Clemence Marijeni and his wife Poula Chikuhwa were at the centre of a maternity payments scam which netted £450,000 in taxpayers' cash over more than four years

United Kingdom-based Zimbabwean journalist Clemence Marijeni’s prison sentence has been increased by seven years after he was found guilty of being ‘at the heart’ of £720 000 maternity allowance fraud.

Clemence Marijeni and his wife Poula Chikuhwa were at the centre of a maternity payments scam which netted £450,000 in taxpayers' cash over more than four years
Clemence Marijeni and his wife Poula Chikuhwa were at the centre of a maternity payments scam which netted £450,000 in taxpayers’ cash over more than four years

He was already serving a 10-year jail term after he was convicted of the fraud in a sham marriage scam following a trial in October 2016.

Marijeni worked as a sports reporter and later sports editor for Chronicle in Bulawayo for many years and for the now defunct Weekend Tribune, before he relocated to the UK.

According to the Express and Star, Marijeni produced fake documents for the money-spinning rackets, which ran simultaneously for almost four years, the Wolverhampton Crown Court heard.

The Zimbabwe-born 44-year-old father of two completed a law degree at Wolverhampton University after coming to the UK in 2006 and claimed to earn £30 000-a-year from his role in a shipping business.

But the graphics expert pocketed more cash by selling forged paperwork to others involved in the two frauds while using eight bank accounts under false names to collect at least £55 000 from bogus maternity allowance claims for himself.

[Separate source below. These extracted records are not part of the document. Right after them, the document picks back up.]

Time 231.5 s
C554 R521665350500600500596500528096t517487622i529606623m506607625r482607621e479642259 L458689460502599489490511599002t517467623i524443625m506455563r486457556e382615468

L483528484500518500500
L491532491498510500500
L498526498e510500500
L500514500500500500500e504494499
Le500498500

He and his Zimbabwean wife, Poula Chikuhwa, aged 37 — also part of the swindle — had a mansion built in their home country. The gang made at least 165 fake maternity applications between May 2011 and August 2015, pocketing £450 000, but would have collected £720 000 if a considerable number had not been spotted as phony by Department of Work and Pensions officials and were rejected.

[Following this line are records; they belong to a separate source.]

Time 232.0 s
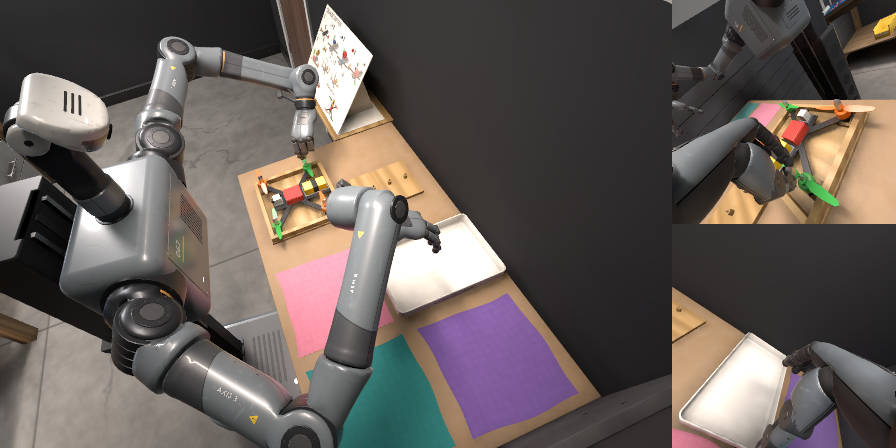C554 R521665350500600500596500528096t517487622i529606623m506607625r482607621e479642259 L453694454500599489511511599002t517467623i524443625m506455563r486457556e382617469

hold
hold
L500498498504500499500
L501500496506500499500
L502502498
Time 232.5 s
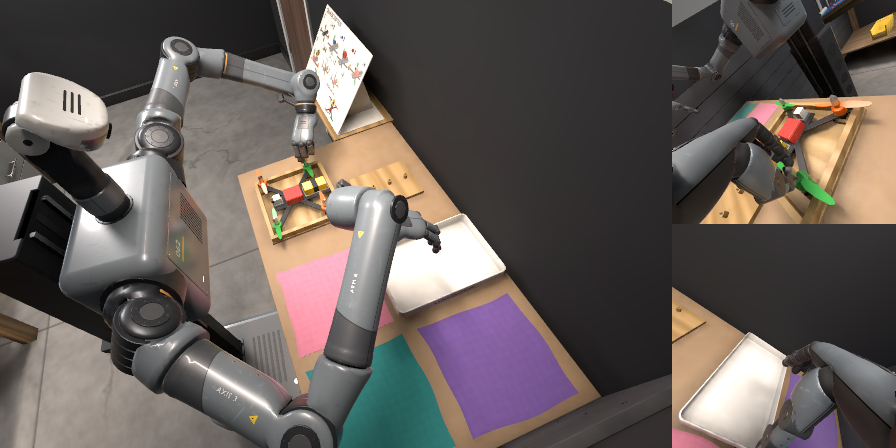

Henry Bazra, the alleged brains behind the operation, was interviewed by investigators, but fled the UK before he could be arrested and is now thought to be in Malawi.

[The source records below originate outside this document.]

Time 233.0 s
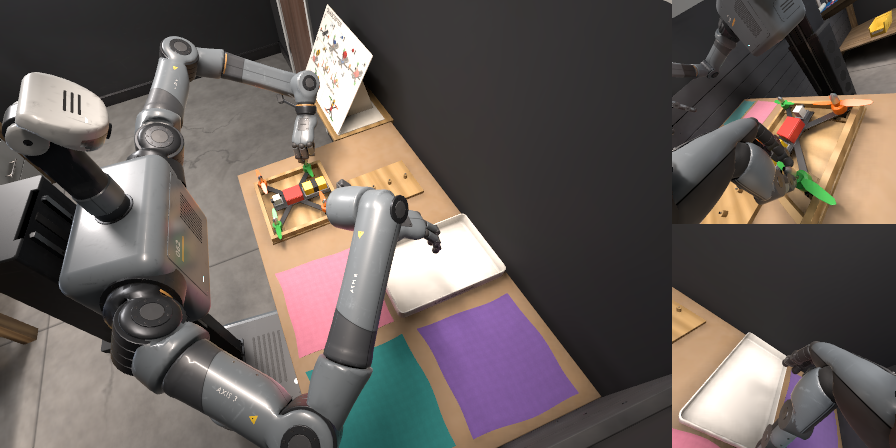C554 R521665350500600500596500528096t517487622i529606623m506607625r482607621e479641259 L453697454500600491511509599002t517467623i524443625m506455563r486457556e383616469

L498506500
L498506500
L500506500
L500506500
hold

Chikuhwa was jailed for three years after using the name of a cousin to set up two bank accounts into which money from the scam was paid, but made the mistake of settling her own rent with some of the cash.

The judge told her: “You built a house in Zimbabwe and I am quite satisfied that was part of the motivation for your involvement. You assisted your husband when you knew he was at the heart of the web.”

Another of those jailed was former Blackpool and Zimbabwean national team footballer Liberty Masunda from Mapleton Road, Hall Green — now a clinical engineer in Somerset — who received a three-year jail sentence for his involvement in the conspiracy.